Women who pursue a more aggressive surgery for early stage breast cancer have nearly eight times the odds of reporting substantial employment disruptions, according to a new study from University of Michigan Comprehensive Cancer Center researchers.
The study, published in Cancer, surveyed 1,006 women who were treated for early stage breast cancer and were employed at the time of their diagnosis. Use of chemotherapy, race, and differences in employment support — including paid sick leave and flexible working schedules — all had an impact on whether women lost more than a month of work or stopped working entirely after treatment.
But the most striking statistic in the study results came from the 19 percent of women who had bilateral mastectomy with reconstruction, a procedure that offers little to no benefit for women at low risk for developing a second cancer.
The women in the study who opted for a bilateral mastectomy with reconstruction had 7.8 times the odds of missing more than a month of work or stopping work altogether, compared to women who opted for a lumpectomy and radiation therapy.
“It really stood out, especially because bilateral mastectomy has not been demonstrated to improve survival, and clearly has a negative impact on employment,” says lead study author Reshma Jagsi, MD, professor and deputy chair of radiation oncology at Michigan Medicine. “It’s not clear that this association between surgical treatment aggressiveness and employment experience is something that is making its way into the discussions that physicians have with patients about the full range of risks and benefits of their treatment decisions.”

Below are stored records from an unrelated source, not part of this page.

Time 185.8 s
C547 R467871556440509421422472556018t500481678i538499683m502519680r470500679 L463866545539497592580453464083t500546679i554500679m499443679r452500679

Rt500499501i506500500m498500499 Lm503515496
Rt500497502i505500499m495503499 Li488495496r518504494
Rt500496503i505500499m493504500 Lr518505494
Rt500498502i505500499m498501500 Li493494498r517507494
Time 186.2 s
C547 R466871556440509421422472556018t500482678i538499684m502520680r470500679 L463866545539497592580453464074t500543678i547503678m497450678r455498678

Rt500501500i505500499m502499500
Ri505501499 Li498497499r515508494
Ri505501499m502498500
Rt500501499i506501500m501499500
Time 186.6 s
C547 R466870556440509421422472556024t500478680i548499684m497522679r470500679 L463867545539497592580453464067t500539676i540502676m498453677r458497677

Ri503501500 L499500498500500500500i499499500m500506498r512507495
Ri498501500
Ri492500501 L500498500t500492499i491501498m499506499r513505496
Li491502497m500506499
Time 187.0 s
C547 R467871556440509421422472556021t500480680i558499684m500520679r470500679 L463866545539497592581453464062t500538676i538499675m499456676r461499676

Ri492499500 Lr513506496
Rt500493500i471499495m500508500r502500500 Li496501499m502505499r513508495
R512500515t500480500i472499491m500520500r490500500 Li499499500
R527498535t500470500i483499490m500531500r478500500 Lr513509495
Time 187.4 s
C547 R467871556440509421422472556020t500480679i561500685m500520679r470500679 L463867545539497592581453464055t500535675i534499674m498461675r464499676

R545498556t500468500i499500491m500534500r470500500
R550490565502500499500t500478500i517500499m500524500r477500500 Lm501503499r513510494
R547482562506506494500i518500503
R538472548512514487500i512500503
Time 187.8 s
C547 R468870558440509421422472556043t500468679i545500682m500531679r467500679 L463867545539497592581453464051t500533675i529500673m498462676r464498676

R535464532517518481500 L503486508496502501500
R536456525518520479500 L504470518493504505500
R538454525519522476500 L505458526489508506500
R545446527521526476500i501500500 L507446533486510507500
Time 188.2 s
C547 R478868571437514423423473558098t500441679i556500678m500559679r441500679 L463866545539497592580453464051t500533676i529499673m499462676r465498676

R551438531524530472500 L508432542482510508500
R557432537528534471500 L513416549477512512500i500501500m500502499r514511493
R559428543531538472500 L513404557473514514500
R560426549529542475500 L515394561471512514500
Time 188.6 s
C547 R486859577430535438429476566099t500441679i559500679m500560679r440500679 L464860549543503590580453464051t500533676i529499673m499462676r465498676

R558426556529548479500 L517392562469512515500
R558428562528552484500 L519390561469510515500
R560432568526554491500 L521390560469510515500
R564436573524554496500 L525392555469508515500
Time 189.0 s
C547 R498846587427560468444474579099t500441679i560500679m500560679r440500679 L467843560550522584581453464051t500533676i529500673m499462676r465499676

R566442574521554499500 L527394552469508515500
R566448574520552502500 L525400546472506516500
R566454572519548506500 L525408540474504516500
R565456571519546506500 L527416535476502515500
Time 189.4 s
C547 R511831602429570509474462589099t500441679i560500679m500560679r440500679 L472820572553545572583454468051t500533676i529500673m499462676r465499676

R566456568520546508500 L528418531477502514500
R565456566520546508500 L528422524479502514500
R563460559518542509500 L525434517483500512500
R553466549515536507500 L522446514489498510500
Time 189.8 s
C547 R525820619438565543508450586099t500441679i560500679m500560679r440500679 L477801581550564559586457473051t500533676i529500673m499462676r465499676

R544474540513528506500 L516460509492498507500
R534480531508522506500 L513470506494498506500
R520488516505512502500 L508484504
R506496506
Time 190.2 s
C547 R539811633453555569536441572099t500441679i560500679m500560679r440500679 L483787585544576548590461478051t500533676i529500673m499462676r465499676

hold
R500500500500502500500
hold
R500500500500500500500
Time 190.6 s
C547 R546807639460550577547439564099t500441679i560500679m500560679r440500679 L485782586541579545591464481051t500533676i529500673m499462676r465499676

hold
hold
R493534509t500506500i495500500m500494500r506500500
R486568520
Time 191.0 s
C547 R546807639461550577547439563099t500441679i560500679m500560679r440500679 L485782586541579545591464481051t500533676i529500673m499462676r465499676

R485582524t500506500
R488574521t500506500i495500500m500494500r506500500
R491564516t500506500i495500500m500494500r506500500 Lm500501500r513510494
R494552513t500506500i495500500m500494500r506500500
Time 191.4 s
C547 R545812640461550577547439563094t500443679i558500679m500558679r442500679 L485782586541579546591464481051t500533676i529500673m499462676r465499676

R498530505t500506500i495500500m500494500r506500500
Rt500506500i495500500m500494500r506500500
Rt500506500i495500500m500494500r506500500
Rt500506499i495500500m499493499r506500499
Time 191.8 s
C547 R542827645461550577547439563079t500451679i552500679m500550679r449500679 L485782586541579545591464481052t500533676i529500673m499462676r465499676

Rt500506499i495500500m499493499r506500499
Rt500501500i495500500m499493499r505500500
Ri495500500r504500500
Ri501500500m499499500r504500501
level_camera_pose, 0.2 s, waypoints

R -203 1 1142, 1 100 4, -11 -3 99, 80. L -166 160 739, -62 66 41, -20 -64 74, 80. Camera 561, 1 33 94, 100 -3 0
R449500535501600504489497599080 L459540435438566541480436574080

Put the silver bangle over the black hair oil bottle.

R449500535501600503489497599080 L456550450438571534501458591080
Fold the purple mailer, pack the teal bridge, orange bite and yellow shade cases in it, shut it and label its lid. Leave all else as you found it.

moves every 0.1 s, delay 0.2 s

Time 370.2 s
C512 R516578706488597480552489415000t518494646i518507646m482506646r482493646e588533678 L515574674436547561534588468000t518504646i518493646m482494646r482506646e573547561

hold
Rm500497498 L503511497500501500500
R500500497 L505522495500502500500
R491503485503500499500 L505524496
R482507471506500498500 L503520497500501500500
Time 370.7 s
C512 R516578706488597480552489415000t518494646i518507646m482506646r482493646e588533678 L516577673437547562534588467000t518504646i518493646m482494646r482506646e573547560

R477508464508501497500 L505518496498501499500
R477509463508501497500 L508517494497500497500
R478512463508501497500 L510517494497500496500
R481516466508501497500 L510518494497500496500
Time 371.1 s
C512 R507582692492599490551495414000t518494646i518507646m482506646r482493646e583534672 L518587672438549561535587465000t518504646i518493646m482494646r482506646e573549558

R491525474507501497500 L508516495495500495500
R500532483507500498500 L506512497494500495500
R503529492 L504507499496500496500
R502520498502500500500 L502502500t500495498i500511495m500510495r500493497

Prior studies that examined the impact of cancer treatment decisions on employment showed that patients who received chemotherapy were most likely to experience longer disruptions in or loss of employment, but changes in breast cancer management in recent years have shifted recommendations away from chemotherapy for early stage breast cancer.
“But as we’ve had success reducing overtreatment with chemotherapy, we’re now seeing a paradoxical increase in what may be overtreatment with surgery,” says Jagsi. “We’re seeing more and more women choosing a much more aggressive surgical treatment that isn’t clinically mandatory and doesn’t improve survival, often for peace of mind.”
Jagsi says that clinicians need to learn to communicate with patients in a way that supports their autonomy, but also use data to communicate that there may be unexpected downsides to the treatment they are considering.
“So when a woman walks into a consultation saying ‘I really want to remove both of my breasts,’ the role of the physician is to say ‘I hear you, I will support you, we will do what you ultimately decide to do,'” says Jagsi. “But they also need to make sure the patient is aware of all the options available to her, and the relative risks and benefits.”
With the growing use of mastectomy, fueled by celebrity disclosures and growing patient interest, further research is necessary to monitor whether the short-term employment consequences seen in this study will translate into longer term impacts on these women’s employment and well-being, say the study authors.
“We also need to develop formal training modules for physicians and surgeons who are treating people with cancer to understand how to begin conversations about employment effects and incorporate those into our routine discussions,” says Jagsi. “It doesn’t mean that every woman who learns of these study findings is going to choose not to have a bilateral mastectomy, but it is important to make sure that those who do choose that treatment course are fully informed.”